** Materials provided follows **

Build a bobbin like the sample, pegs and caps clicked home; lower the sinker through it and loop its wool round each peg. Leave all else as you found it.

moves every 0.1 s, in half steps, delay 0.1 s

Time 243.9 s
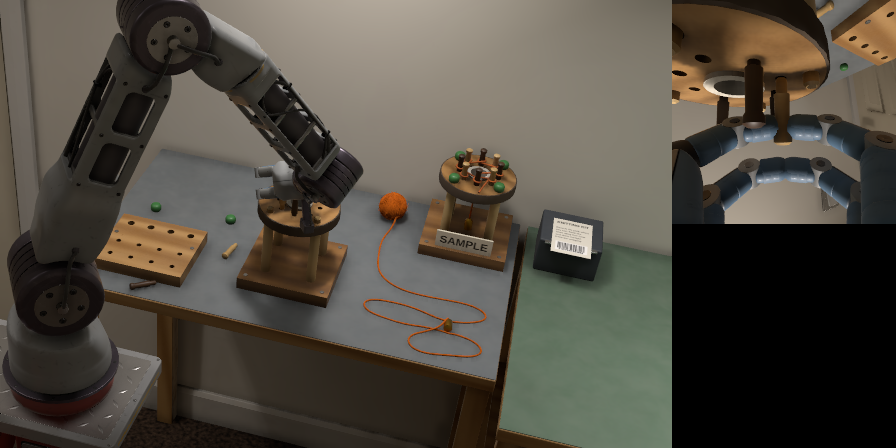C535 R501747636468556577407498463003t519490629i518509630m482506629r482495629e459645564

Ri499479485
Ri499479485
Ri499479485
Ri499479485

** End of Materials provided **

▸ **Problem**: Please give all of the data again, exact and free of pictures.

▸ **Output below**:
Build a bobbin like the sample, pegs and caps clicked home; lower the sinker through it and loop its wool round each peg. Leave all else as you found it.

moves every 0.1 s, in half steps, delay 0.1 s

Time 243.9 s
C535 R501747636468556577407498463003t519490629i518509630m482506629r482495629e459645564

Ri499479485
Ri499479485
Ri499479485
Ri499479485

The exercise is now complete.